By Diana Nelson Jones,
Pittsburgh Post-Gazette
Monday, June 19, 2006

The South Side has received one of three national awards for transforming its economy while preserving its history.

The National Trust for Historic Preservation recognized the neighborhood, along with Dubuque, Iowa, and Roslindale Village, Mass., with an Urban Pioneer award at a recent Main Street conference in New Orleans.

All three winners were among the first seven Main Street designees when the program was established in 1985. About two decades earlier, the Pittsburgh History & Landmarks Foundation had begun agitating for historic restoration for the South Side.

“We began to educate residents on the importance of what was under their aluminum siding and InsulBric,” said Cathy McCollom, chief programs officer with Pittsburgh History & Landmarks Foundation. “We held a lot of meetings and went door to door.”

Architect John Martine bought a building on Carson Street in 1974, one year after establishing his practice in Oakland, and lived above his office, across from the Birmingham Bridge. The South Side wasn’t languishing then. The chamber of commerce membership included Jones & Laughlin and U.S. Steel.

“But people were not flocking to the South Side, and it was an area people didn’t see as an investment,” said Mr. Martine. It had traditional merchants — a five-and-dime, clothing and appliance stores, bakeries — but by the late ’70s, artists and antiques shops started to appear, “to some extent what is happening in Lawrenceville today,” he said.

“Storefronts had undergone lots of remuddling,” he said, “with some very unsympathetic things done to the ground-floor facades” — garish signs, small windows. The chamber established a committee to campaign for facade restorations and the city authorized paying Mr. Martine $50 a building for historic renderings for merchants.

“We did get a number of people to fix up their storefronts at their own cost,” he said. In fact, merchants spent a collective $200,000, with which the chamber leveraged a matching grant from the city for streetscape improvements.
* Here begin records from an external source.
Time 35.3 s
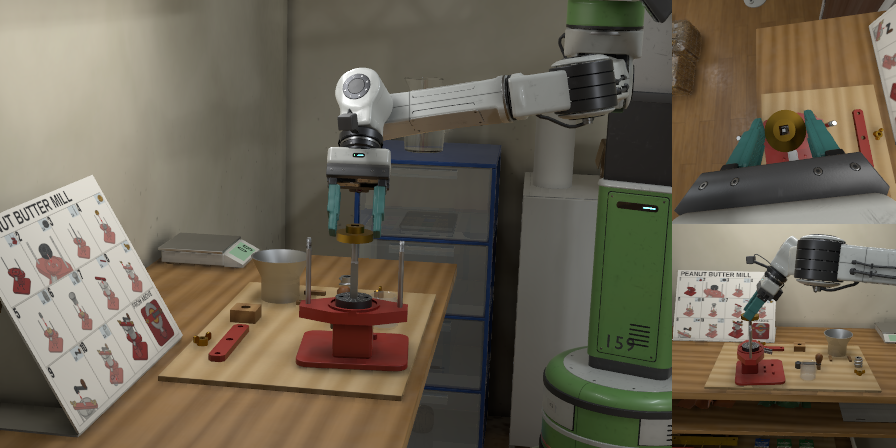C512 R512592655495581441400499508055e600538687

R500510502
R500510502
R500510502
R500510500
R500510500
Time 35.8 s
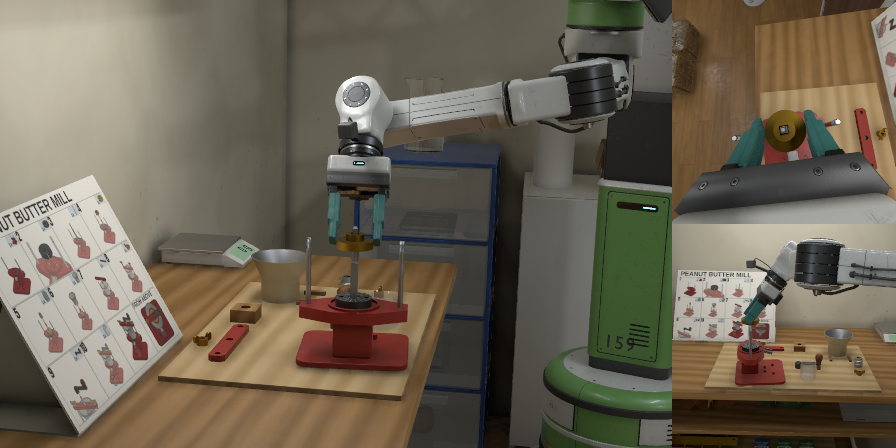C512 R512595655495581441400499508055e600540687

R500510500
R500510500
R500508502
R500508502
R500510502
The Birmingham mural at 12th Street, a mid-block parklet across from the post office and brick handicap ramps resulted, from 10th to 24th streets.

Mr. Martine then produced a booklet, “Streetfront and Storefront: A Planning Guide for East Carson Street,” a design and marketing tool, he said, “to get people to invest.”

New residents began teaming with longtime residents to form the Birmingham Union, which lasted about six years, “long enough to get things going.”

South Side Local Development Co. was established in 1982 to counteract the increasing number of vacant buildings in the twilight of steel and two years later won Carson Street a place on the National Register of Historic Places. The Main Street designation came the next year.